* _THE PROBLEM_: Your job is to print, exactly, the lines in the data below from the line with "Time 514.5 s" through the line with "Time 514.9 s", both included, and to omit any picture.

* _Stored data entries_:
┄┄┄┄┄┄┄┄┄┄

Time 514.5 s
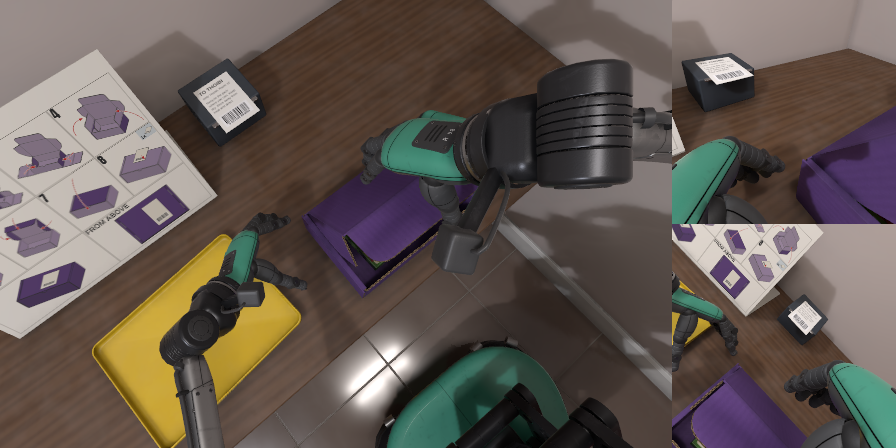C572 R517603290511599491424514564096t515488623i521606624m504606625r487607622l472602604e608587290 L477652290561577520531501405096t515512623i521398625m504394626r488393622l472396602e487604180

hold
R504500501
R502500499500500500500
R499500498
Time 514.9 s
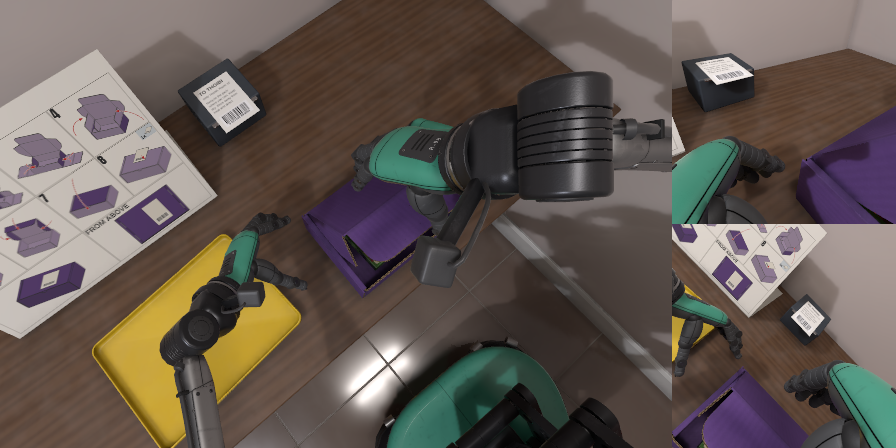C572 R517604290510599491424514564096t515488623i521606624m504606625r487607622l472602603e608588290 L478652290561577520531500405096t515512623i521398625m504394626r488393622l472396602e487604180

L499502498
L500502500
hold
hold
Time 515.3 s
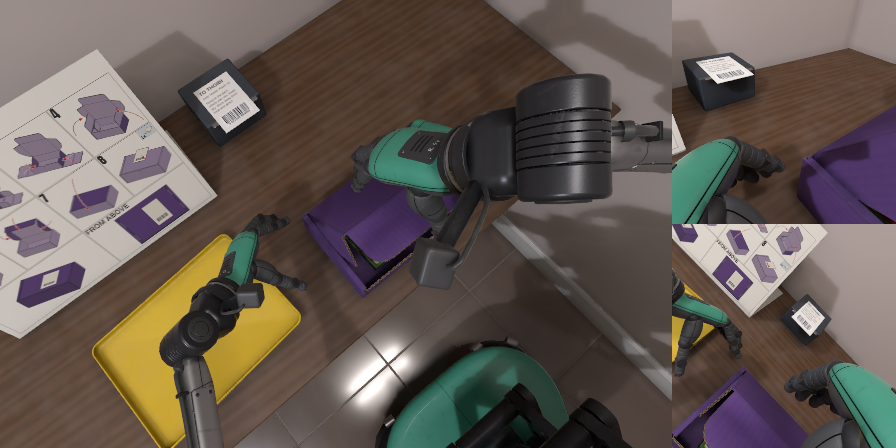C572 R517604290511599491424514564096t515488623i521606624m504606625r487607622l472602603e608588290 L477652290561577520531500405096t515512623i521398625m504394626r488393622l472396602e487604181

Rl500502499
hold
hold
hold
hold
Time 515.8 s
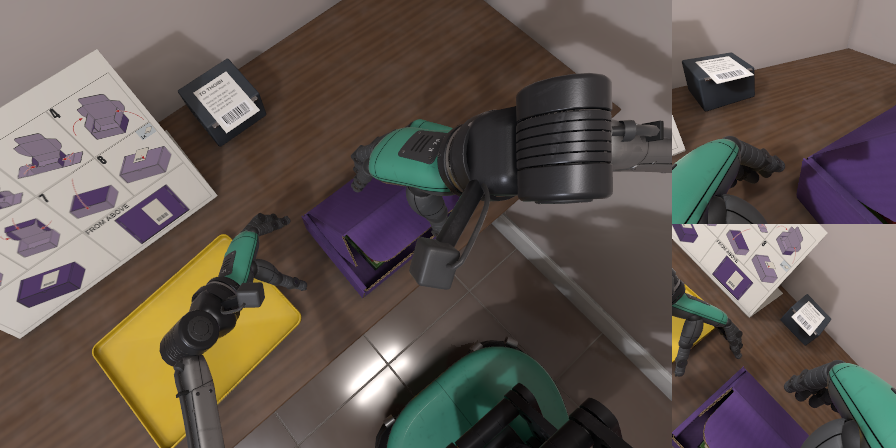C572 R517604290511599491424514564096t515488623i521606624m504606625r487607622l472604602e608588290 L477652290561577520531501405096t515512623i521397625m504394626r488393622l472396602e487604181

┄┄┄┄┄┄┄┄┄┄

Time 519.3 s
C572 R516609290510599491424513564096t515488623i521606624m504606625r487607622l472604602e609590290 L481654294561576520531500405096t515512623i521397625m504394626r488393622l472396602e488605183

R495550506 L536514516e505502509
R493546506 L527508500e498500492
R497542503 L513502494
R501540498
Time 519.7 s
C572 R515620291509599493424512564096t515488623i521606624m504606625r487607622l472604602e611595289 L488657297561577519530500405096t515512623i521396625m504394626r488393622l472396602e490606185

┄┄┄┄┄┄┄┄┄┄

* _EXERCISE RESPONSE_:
Time 514.5 s
C572 R517603290511599491424514564096t515488623i521606624m504606625r487607622l472602604e608587290 L477652290561577520531501405096t515512623i521398625m504394626r488393622l472396602e487604180

hold
R504500501
R502500499500500500500
R499500498
Time 514.9 s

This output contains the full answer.